In more complex cases, the question arises as to whether it would be useful to obtain a binding private decision from the ATO to confirm the tax treatment.
1 Final Report, The Senate – Special Committee on Australia as a Technology and Financial Center, October 2021 at page ix.
2 Final Report, The Senate – Special Committee on Australia as a Technology and Financial Center, October 2021 at page 64.
3 Final Report, The Senate – Special Committee on Australia as a Technology and Financial Center, October 2021 at page ix.
4 Recommendation 6 in the final report, The Senate – Special Committee on Australia as a Technology and Financial Center, October 2021.
5 Final Report, The Senate – Special Committee on Australia as a Technology and Financial Center, October 2021 at page 140.
7 Final Report, The Senate – Special Committee on Australia as a Technology and Financial Center, October 2021 at page ix.
8 See TD 2014/26 Tax Determination.
9 ATO, “Transacting with Cryptocurrency” (last consulted on October 27, 2021) https://www.ato.gov.au/general/gen/tax-treatment-of-crypto-currencies-in-australia—specifically-bitcoin/?anchor=Transactingwithcryptocurrency
12 Australian Center for Transaction Analysis and Reporting.
13 International funds transfer instruction.

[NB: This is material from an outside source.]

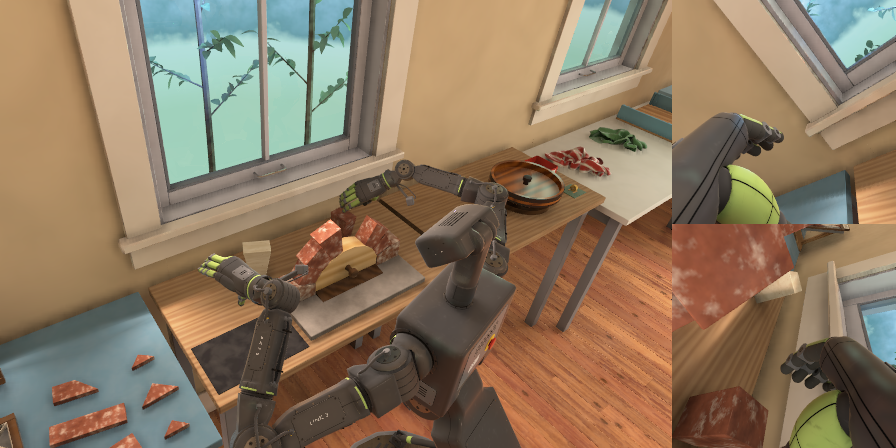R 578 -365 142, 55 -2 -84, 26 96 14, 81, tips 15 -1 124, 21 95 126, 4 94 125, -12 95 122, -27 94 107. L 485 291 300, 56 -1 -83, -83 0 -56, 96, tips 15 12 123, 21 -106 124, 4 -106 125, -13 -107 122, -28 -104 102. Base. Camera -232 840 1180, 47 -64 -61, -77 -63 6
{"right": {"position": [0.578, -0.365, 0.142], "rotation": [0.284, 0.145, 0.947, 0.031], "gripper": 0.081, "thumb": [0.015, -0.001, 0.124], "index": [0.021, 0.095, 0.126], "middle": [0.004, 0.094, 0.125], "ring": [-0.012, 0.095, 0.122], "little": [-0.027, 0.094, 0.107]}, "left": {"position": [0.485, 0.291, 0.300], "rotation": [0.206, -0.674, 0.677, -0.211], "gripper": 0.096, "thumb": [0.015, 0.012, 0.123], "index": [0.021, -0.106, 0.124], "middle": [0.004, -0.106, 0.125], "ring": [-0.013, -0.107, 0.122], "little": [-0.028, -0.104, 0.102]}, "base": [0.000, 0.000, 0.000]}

14 This is taken from FinTech Australia’s submissions to the Senate committee. Currently, the ATO has issued guidelines on crypto staking and argues that rewards received from staking can be assessed as ordinary income. ATO, “Transacting with Cryptocurrency” (last consulted on October 27, 2021) https://www.ato.gov.au/general/gen/tax-treatment-of-crypto-currencies-in-australia—specifically-bitcoin/?anchor=Transactingwithcryptocurrency
15 Final Report, The Senate – Special Committee on Australia as a Technology and Financial Center, October 2021 at page 140.
The content of this article is intended to provide a general guide on the subject. Specialist advice should be sought regarding your particular situation.